Jakarta (ANTARA) - Pemerintah akan mencari peluang atau bersikap "oportunistik" terhadap kebutuhan pembiayaan APBN untuk menekan terjadinya pelebaran defisit anggaran hingga akhir tahun.

"Kita akan oportunistik dan mencari timing yang tepat pada harga yang pas dan kondisi yang tepat masuk ke pasar," kata Wakil Menteri Keuangan Suahasil Nazara di Jakarta, Senin.

Suahasil mengatakan strategi pembiayaan melalui penerbitan surat utang pada periode November-Desember 2019 itu akan mempertimbangkan imbal hasil (yield) yang terbaik dan suku bunga rendah bagi APBN.

"Kita akan lihat realisasi APBN seperti apa, termasuk melihat realisasi penerimaan dan pengeluaran seperti apa, secepat apa dan seefisien apa," ujarnya.

Baca juga: Untuk pembiayaan sebagian APBN, lelang SUN serap Rp22,05 triliun

Meski demikian, ia memastikan dua kali lelang Surat Utang Negara (SUN) dan satu kali penerbitan Surat Berharga Syariah Negara (SBSN) di sisa tahun 2019 masih terjadwal sesuai rencana.

Kebutuhan pembiayaan itu, tambah dia, tetap dibutuhkan untuk menjaga realisasi belanja pemerintah tetap tinggi dan berkualitas mampu mendorong pertumbuhan ekonomi.

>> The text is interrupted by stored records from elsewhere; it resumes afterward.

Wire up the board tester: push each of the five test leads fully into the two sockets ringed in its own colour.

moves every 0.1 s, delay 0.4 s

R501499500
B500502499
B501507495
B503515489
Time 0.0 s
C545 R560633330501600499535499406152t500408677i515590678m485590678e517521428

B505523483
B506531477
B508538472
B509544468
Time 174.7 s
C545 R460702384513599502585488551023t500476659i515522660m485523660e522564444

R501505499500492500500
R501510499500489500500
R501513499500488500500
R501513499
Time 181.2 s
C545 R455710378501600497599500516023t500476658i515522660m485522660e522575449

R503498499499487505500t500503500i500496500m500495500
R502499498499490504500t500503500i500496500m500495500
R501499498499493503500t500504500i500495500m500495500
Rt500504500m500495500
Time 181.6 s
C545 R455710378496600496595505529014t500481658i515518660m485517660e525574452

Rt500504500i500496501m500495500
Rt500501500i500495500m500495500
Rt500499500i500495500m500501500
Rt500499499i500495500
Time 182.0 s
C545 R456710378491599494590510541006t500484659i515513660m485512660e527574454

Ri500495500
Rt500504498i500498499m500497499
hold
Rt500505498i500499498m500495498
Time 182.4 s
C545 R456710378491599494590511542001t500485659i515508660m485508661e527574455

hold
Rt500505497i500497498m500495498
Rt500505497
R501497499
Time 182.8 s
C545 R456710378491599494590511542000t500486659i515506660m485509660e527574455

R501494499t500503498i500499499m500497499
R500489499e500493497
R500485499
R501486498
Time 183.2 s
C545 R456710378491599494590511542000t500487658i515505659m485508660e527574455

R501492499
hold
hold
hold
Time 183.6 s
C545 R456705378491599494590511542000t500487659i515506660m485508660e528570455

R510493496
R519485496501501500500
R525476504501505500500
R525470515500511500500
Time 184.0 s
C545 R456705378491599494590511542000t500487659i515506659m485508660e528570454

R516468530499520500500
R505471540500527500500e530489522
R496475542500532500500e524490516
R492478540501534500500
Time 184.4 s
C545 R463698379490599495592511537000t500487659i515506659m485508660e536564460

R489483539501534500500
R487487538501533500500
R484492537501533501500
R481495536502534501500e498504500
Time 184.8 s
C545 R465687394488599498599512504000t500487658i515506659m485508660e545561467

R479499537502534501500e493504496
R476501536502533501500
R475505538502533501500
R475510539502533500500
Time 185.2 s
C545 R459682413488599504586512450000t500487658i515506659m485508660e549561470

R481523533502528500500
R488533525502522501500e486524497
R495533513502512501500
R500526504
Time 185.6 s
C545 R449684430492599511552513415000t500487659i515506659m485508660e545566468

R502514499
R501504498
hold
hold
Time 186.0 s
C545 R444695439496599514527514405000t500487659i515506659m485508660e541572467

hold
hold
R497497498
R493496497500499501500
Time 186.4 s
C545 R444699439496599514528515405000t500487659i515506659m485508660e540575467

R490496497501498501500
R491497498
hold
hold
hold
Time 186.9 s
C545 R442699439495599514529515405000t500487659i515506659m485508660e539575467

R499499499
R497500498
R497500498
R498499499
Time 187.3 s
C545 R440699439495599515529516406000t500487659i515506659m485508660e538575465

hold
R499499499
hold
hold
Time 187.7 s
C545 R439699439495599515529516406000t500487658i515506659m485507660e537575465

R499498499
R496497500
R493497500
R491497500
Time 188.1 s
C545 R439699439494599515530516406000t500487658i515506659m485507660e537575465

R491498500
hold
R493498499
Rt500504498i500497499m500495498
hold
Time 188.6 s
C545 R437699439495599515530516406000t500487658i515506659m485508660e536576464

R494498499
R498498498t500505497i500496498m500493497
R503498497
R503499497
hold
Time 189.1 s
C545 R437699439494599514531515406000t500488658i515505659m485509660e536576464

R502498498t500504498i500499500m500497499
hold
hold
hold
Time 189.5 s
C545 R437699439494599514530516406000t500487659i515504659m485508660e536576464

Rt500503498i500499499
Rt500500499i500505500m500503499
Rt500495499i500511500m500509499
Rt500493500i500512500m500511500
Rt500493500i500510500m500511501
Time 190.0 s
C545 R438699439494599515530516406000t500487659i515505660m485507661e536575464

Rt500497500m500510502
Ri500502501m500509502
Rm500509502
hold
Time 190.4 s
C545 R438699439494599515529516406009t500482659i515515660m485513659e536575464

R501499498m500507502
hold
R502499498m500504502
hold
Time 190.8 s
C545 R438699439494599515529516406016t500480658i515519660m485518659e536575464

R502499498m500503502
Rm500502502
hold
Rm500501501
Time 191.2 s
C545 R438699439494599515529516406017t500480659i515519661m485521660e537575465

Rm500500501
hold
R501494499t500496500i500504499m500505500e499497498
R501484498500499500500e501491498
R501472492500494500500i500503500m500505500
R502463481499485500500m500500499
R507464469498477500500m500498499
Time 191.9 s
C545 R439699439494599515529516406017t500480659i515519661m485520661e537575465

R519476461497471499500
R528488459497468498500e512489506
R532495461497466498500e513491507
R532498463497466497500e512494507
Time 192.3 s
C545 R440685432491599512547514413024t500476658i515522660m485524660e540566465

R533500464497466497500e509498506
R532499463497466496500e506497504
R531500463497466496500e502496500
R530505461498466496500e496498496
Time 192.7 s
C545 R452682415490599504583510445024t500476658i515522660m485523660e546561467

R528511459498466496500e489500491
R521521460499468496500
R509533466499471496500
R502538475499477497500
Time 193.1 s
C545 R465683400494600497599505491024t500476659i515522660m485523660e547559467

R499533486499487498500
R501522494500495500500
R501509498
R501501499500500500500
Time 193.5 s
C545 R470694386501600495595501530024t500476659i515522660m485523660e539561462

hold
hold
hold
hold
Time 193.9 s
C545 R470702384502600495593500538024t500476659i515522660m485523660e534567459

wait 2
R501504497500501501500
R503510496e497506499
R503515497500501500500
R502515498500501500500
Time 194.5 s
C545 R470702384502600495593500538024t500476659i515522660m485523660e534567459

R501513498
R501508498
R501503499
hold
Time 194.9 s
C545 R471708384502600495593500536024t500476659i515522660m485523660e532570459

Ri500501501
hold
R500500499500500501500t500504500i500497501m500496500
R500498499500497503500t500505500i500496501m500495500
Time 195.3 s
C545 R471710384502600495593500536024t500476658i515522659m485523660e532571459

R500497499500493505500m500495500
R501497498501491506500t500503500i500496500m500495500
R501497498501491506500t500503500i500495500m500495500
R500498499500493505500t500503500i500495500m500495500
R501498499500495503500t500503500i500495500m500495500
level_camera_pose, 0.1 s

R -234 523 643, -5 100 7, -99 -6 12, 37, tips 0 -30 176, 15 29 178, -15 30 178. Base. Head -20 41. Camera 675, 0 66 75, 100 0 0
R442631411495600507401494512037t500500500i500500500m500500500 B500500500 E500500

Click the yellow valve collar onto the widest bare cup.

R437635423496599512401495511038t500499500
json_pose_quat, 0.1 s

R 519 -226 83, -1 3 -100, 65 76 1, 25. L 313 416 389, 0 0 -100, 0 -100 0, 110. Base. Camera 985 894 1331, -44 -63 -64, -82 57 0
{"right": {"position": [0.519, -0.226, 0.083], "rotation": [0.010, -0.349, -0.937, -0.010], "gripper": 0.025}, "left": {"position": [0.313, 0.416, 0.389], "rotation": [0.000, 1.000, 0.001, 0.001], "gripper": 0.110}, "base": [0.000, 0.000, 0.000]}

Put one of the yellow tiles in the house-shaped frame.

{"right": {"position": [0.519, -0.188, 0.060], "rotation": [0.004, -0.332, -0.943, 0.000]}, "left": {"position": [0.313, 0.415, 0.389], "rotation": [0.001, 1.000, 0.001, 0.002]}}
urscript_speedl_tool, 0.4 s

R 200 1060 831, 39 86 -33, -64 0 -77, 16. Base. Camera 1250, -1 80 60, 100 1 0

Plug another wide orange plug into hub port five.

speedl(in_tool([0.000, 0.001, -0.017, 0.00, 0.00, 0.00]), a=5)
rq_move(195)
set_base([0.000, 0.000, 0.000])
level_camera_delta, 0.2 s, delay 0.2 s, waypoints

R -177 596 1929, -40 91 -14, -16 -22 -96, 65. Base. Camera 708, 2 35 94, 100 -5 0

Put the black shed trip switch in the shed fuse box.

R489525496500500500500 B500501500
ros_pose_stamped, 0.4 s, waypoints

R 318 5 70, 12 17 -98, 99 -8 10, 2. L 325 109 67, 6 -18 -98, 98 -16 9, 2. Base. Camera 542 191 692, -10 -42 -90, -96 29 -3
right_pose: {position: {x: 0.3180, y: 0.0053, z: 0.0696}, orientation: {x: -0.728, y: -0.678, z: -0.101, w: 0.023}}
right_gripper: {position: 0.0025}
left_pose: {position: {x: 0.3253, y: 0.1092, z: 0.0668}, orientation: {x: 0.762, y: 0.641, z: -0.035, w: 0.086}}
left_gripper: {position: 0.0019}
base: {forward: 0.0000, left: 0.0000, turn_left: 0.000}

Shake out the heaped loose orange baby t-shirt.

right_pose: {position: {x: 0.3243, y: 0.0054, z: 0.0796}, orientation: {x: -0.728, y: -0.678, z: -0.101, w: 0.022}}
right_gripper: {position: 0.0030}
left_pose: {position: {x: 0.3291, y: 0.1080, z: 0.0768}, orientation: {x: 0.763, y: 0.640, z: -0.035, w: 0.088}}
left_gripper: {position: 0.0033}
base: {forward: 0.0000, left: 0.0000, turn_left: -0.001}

Sebelumnya, realisasi penerimaan perpajakan sampai 31 Oktober 2019 baru mencapai Rp1.173,9 triliun atau 65,7 persen dari target Rp1.786,4 triliun.

Penerimaan perpajakan disumbangkan oleh PPh Migas sebesar Rp49,3 triliun, pajak nonmigas Rp969,2 triliun serta kepabeanan dan cukai Rp155,4 triliun.

Baca juga: Menkeu: Realisasi belanja negara Rp1.798 triliun hingga Oktober 2019

Lesunya penerimaan perpajakan yang hanya tumbuh 1,2 persen tersebut sebagian besar disebabkan oleh turunnya kinerja sektor pertambangan maupun industri pengolahan.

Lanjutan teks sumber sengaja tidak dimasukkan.